I was in the Indian commercial capital Bombay (on the west coast) on a long writing assignment, when the phone rang early one morning. It was a colleague of mine, saying I was to drop everything and return to Calcutta. Was there a problem, I asked. No, he said, but I would have to fly to Australia at short notice. Make that very short notice.
It was a Thursday. I had to be in Melbourne by Saturday morning to cover the Benson & Hedges World Championship of Cricket. We're a phlegmatic bunch, us sportswriters. Nothing's too much of a drama.
So I caught an afternoon flight and flew across the country to Calcutta (on the east coast) which was my hometown at the time. I went home, packed a suitcase, picked up my passport, dropped in to the office for a briefing and caught a flight with a colleague to New Delhi (in the north). We had to go to the Australian High Commission there and get high-priority media visas. That done, we went to the airport to board a KLM flight, but was told that it was full.
Instead, my boss told us both to get on a flight to Bombay, where my own journey had begun 24 hours earlier, and attempt to get a Qantas flight. This worked perfectly and, having flown right round India, we then boarded a Boeing 747 to Singapore. After a couple of hours in transit there, we caught another Qantas flight to Sydney and then to Melbourne.
Jetlag? We didn't even have time for jetlag. Sleep had not played much part in my life for 48 hours.
But here we were, each with a heavy suitcase, outside a crowded stadium on the opening day of a full-strength international tournament. Someone suggested that we simply walk across the road and ask the rail staff at Richmond station if we could leave our suitcases there. Deep in the bowels of the station we found a couple of uniformed employees who waved away our apologies and said there was no problem at all. Yes, of course we could leave our suitcases there.
Several hours later, the opening match of the tournament was over - unlike baseball or Aussie Rules football, a limited-overs cricket match was a whole-day affair. Because it was a day-night match, beginning in daylight and finishing under the wonderful state-of-the-art light towers of the MCG, it was close to 11pm when we had finished writing our reports of the game.

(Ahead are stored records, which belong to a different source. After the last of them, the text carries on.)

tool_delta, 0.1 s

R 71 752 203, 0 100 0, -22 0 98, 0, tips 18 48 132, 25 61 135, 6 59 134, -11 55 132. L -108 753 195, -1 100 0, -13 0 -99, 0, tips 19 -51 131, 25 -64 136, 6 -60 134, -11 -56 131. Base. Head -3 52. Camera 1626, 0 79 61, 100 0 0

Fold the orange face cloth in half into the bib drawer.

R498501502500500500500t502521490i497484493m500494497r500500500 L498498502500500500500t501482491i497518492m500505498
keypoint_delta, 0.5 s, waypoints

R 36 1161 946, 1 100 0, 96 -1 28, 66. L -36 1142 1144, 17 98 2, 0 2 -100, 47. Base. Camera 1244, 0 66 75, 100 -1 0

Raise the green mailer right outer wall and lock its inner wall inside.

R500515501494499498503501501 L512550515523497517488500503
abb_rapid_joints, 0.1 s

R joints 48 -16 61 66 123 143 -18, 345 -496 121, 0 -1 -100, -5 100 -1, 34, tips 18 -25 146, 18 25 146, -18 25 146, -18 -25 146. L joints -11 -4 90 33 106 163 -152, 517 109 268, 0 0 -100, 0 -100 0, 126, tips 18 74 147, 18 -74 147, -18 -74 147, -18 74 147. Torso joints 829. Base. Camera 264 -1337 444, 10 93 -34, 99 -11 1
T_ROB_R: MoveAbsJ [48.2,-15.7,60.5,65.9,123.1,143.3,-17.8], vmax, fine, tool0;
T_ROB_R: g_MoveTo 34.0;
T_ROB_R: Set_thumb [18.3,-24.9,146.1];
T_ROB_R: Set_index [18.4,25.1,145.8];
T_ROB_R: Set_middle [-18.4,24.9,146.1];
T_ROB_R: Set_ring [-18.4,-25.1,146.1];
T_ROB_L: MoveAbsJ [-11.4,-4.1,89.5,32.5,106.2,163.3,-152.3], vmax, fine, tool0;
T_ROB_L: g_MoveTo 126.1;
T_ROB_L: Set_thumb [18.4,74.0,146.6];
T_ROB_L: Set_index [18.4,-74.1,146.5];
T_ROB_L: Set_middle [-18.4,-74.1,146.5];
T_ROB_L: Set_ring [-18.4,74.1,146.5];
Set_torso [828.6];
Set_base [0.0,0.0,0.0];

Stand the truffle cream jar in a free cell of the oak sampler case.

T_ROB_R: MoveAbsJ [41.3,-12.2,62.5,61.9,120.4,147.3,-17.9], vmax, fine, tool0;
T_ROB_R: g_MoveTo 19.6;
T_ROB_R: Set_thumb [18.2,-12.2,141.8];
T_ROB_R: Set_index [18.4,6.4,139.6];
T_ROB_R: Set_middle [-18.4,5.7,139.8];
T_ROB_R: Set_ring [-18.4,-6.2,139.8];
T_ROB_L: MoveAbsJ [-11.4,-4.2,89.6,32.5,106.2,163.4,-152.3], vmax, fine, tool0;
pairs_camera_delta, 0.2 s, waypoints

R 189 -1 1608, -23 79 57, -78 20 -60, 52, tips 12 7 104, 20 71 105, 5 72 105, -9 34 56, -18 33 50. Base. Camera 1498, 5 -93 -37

We then caught a cab to the city to file our reports and while my colleague tidied up his last few paragraphs, I decided to make myself useful and go to Richmond station to collect our suitcases. I caught a cab and told him where I wanted to go. The driver just looked at me. "You DO realise there are four different Richmond stations," he said with a grin."
Ya live and learn. There was East Richmond, West Richmond, North Richmond and Richmond, he said. Where did I want to go first? We started with East Richmond, where of course I drew a blank. Next he drove up to Richmond, but he approached from a different street, where nothing looked familiar. Undeterred, I found my way (don't ask me how) to the area where the suitcases had been dropped off many hours earlier.
Because there had been a change of personnel, I started to explain to the staff that I had dropped off two suitcases after a long flight. "Yeah, mate," said one of them, "We know all about it. There aren't many journos who fly halfway round the world and drop their gear off here."
It was a less complicated, more trusting world back then, wasn't it?